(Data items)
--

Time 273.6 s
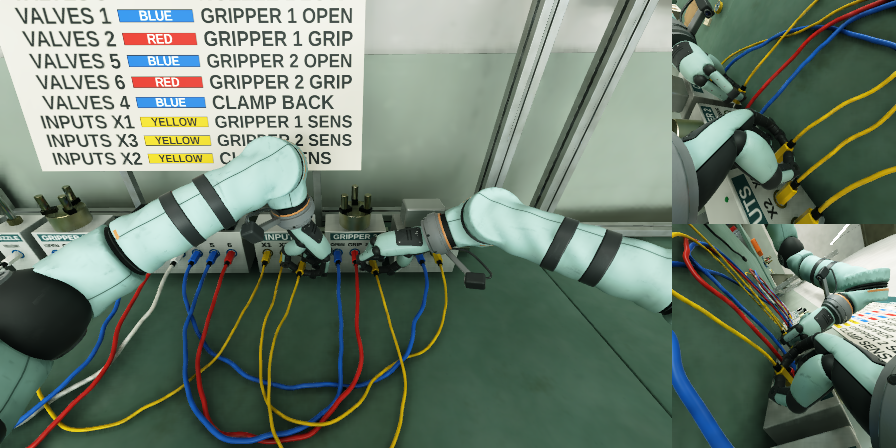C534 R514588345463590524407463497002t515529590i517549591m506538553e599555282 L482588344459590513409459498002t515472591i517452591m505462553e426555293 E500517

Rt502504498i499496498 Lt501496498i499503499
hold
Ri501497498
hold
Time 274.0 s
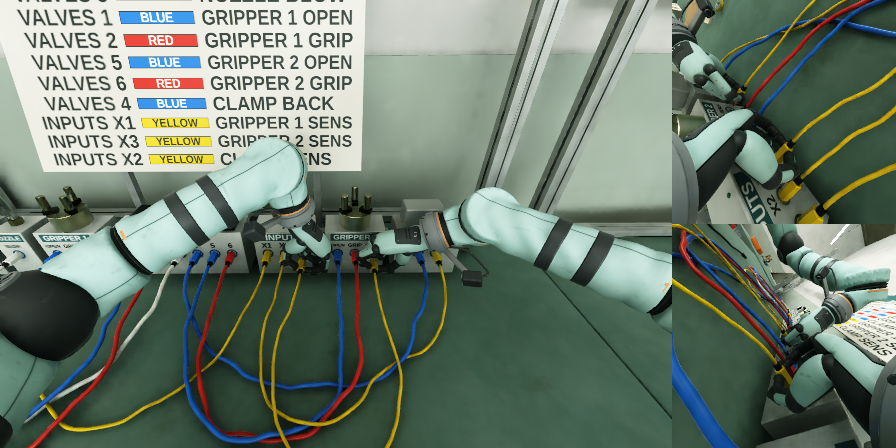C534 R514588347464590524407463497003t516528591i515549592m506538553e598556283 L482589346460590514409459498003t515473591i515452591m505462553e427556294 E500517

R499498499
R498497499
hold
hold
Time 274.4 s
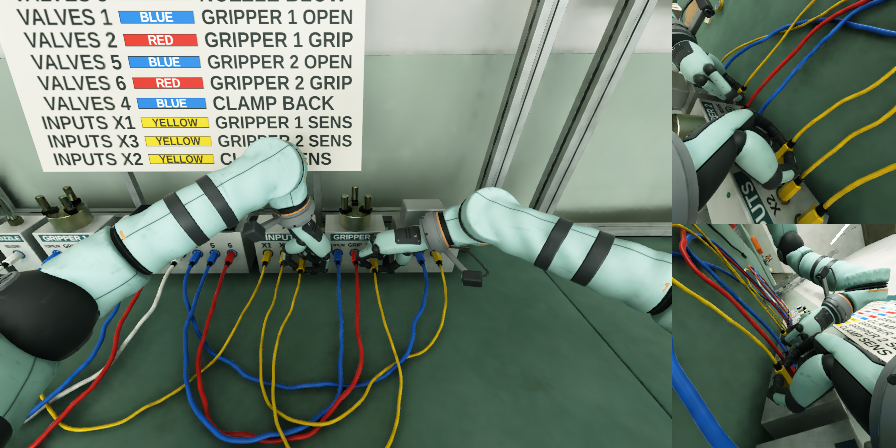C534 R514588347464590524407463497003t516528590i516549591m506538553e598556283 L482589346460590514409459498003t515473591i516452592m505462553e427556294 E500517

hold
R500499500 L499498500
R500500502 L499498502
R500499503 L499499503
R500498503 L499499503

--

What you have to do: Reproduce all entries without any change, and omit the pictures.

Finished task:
Time 273.6 s
C534 R514588345463590524407463497002t515529590i517549591m506538553e599555282 L482588344459590513409459498002t515472591i517452591m505462553e426555293 E500517

Rt502504498i499496498 Lt501496498i499503499
hold
Ri501497498
hold
Time 274.0 s
C534 R514588347464590524407463497003t516528591i515549592m506538553e598556283 L482589346460590514409459498003t515473591i515452591m505462553e427556294 E500517

R499498499
R498497499
hold
hold
Time 274.4 s
C534 R514588347464590524407463497003t516528590i516549591m506538553e598556283 L482589346460590514409459498003t515473591i516452592m505462553e427556294 E500517

hold
R500499500 L499498500
R500500502 L499498502
R500499503 L499499503
R500498503 L499499503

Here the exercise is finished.